Semut sudah lama dikenal sebagai salah satu agens hayati. Di perkebunan kelapa sawit semut rangrang Oecophylla smaragdina mampu memangsa ulat api Setora nitens dengan tingkat pemangsaan yang cukup tinggi (Falahuddin 2013;

Pierre dan Idris 2013). Semut dan jangkrik merupakan predator yang umum dan banyak ditemukan menyerang hama-hama ulat di perkebunan kelapa sawit di Indonesia (Nurdiansyah et al. 2016; Widihastuty dan Marheni 2016). Marheni (2012) mendapatkan bahwa semut Myopopone castanea (Hymenoptera:

Formicidae) sebagai predator terhadap larva O. rhinoceros. Semut ini memangsa larva bahkan pupa O. rhinoceros. Semut predator ini dikenal sebagai predator obligat terhadap arthropoda, dan mencari makan di tanah, sampah daun atau kayu yang membusuk. Predator ini menyerang mangsanya dalam keadaan yang masih hidup dengan cara menyengat dan menggigitnya hingga mati, lalu menghisap cairan hemolimfnya sampai tinggal bagian kutikulanya saja bahkan dapat memakan tubuh larva (Junaedi et al. 2014). Hasyim et al. (2009) melaporkan bahwa semut ini juga merupakan predator untuk larva Cosmopolites sordidus yang merupakan hama pada pertanaman pisang di daerah Sitiung, Bukit tinggi dan Batusangkar Provinsi Sumatera Barat. Dalam memangsa, semut menggunakan rahangnya (mandibel) untuk mengangkat mangsa. Mandibel yang kuat ini juga digunakan untuk memproses pakan dan memotong-motong mangsanya (Zheng hui dan Qiu-ju 2011). Kekuatan rahang (mandibel) ini penting bagi semut untuk berburu mangsanya (Schmidt 2004).

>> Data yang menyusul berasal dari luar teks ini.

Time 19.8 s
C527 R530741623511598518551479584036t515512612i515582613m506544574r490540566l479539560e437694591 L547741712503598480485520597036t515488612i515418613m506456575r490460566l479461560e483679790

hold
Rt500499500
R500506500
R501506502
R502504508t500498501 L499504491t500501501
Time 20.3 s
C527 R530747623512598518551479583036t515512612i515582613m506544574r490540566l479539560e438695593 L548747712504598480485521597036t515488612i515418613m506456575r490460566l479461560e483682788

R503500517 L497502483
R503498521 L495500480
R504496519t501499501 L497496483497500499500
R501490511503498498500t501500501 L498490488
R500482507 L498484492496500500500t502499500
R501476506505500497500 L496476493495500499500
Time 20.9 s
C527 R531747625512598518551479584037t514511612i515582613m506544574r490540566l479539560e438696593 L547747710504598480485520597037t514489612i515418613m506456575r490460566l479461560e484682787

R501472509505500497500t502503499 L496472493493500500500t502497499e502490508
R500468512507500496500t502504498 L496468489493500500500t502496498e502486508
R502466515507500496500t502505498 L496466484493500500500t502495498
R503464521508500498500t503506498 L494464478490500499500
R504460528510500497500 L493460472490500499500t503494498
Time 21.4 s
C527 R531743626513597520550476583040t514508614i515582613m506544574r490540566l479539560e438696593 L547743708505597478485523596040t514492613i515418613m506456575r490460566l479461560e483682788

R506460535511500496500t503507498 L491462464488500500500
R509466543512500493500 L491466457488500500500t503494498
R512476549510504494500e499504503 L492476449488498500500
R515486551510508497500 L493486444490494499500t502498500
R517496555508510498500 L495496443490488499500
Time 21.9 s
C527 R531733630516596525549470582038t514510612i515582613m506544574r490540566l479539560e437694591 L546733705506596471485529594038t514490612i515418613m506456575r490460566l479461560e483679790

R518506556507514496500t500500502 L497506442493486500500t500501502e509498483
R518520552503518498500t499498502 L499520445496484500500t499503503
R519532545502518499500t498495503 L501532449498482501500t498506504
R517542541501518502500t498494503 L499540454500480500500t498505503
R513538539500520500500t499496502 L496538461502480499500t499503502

Informasi mengenai semut predator ini masih sangat sedikit sekali. Oleh karena itu, penelitian ini dilakukan dengan tujuan untuk mempelajari potensi pemangsaan semut predator ini sebagai agens hayati untuk O. rhinoceros pada tanaman kelapa sawit.

5.2 Bahan dan Metode

Penelitian dilaksanakan dari bulan April 2017 sampai dengan Januari 2018 di Laboratorium Hama Tanaman Fakultas Pertanian Universitas Sumatera Utara Medan. Penelitian uji pemangsaan lapangan dilakukan di kebun kelapa sawit Adolina PTPN 4 Perbaungan Kabupaten Serdang Bedagai, Provinsi Sumatera Utara dan di kebun kelapa sawit rakyat di Kelurahan Tanah Merah, Kecamatan Binjai Selatan Kota Binjai, Provinsi Sumatera Utara.

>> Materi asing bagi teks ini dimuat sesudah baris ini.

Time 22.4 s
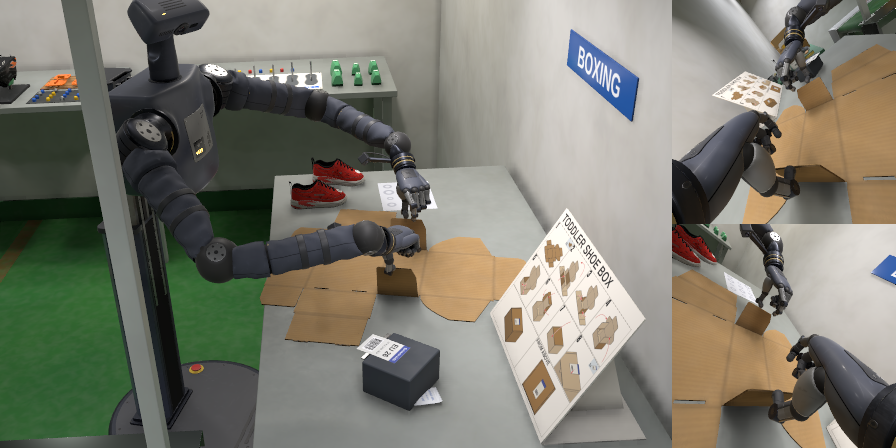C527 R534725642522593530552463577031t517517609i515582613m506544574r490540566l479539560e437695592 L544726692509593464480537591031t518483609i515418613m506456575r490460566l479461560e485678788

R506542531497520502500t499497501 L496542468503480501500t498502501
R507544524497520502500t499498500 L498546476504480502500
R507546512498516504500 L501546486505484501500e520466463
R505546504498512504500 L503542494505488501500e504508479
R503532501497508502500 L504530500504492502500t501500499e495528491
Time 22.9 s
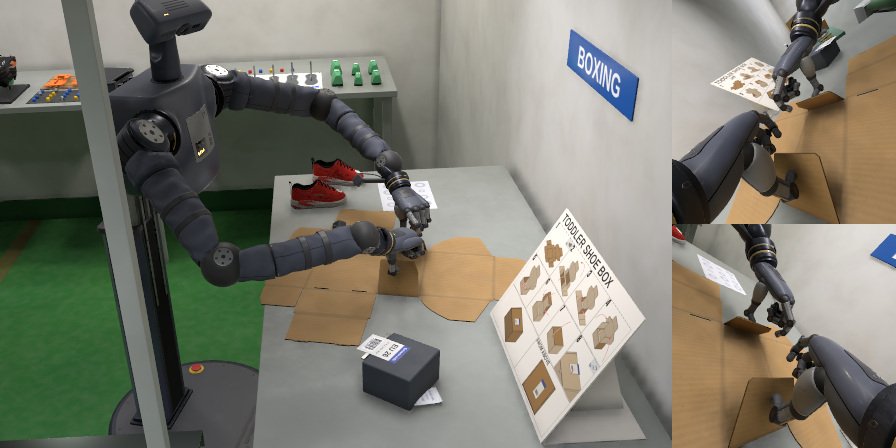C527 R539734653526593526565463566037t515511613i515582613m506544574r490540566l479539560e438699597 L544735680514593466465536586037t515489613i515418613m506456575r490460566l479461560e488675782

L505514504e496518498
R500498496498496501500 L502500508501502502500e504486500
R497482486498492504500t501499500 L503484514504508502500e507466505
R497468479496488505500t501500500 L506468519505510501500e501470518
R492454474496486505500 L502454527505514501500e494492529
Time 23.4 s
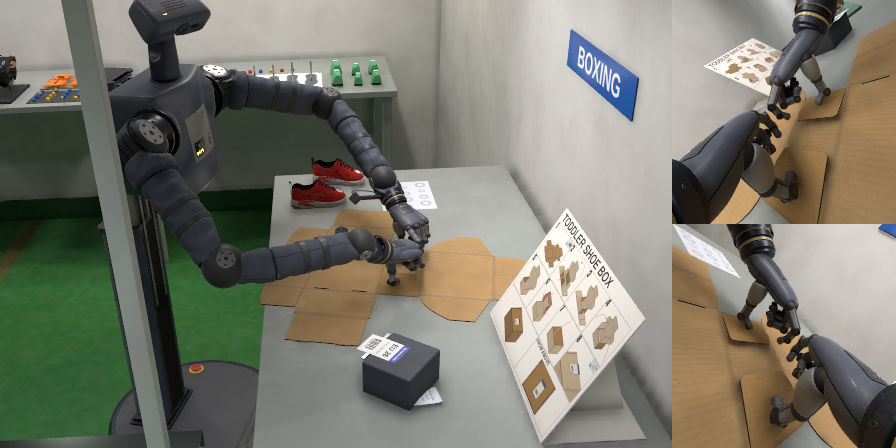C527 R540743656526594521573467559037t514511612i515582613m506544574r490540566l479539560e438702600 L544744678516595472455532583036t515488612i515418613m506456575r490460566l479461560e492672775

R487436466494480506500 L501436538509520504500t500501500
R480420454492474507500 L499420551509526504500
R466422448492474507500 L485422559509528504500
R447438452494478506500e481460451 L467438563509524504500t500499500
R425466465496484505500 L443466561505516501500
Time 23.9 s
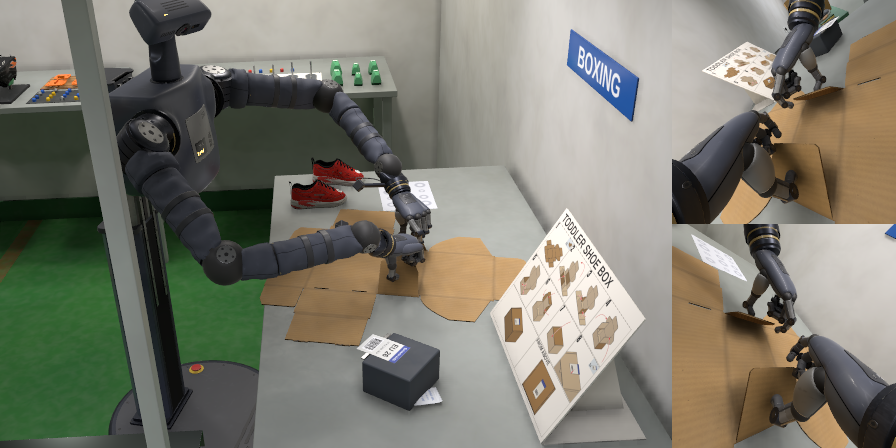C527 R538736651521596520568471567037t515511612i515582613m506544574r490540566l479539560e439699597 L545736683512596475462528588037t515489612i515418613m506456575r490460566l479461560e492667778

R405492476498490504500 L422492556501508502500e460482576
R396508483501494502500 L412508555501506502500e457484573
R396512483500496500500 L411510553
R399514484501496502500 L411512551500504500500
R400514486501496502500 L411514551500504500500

5.2.1 Pengumpulan Serangga Uji

Pelaksanaan penelitian dilakukan dengan mengumpulkan semua stadia semut predator M. castanea dari batang-batang kelapa sawit yang telah membusuk di perkebunan kelapa sawit rakyat yang ada di Kelurahan Tanah Merah, Kecamatan Binjai Selatan Kota Binjai. Semut M. castanea yang diperoleh dari lapangan dipelihara di laboratorium Hama Tanaman Fakultas Pertanian Unversitas Sumatera Utara. Koloni semut dipelihara dalam kotak kaca dengan ukuran 70 x 30 x 30 cm. Di dalam kotak kaca tersebut diletakkan dua potongan batang sawit yang melapuk dengan ukuran 20 x 20 x 3 cm dan dibuat setangkup sebagai tempat semut membuat sarangnya. Pada bagian tengah batang sawit tersebut dibuat sedikit lubang dengan ukuran 5 x 5 cm untuk tempat meletakkan mangsa larva O.

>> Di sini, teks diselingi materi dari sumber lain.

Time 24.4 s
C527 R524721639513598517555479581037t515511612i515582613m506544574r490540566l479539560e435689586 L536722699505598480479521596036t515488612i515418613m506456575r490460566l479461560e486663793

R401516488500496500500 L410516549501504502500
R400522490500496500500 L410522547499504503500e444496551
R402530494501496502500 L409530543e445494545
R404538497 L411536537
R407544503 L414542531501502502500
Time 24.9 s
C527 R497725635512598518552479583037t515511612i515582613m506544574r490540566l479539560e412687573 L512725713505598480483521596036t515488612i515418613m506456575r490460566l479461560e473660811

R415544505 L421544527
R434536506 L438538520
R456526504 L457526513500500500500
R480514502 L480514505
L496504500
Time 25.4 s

rhinoceros. Setiap hari log tersebut disemprot dengan air secukupnya untuk

menjaga kelembapan sarang semut. Pemberian mangsa larva O. rhinoceros diberikan sesuai dengan kebutuhan pemangsaan semut. Apabila mangsa sudah mati dan mulai mengering maka segera diberikan larva O. rhinoceros yang baru.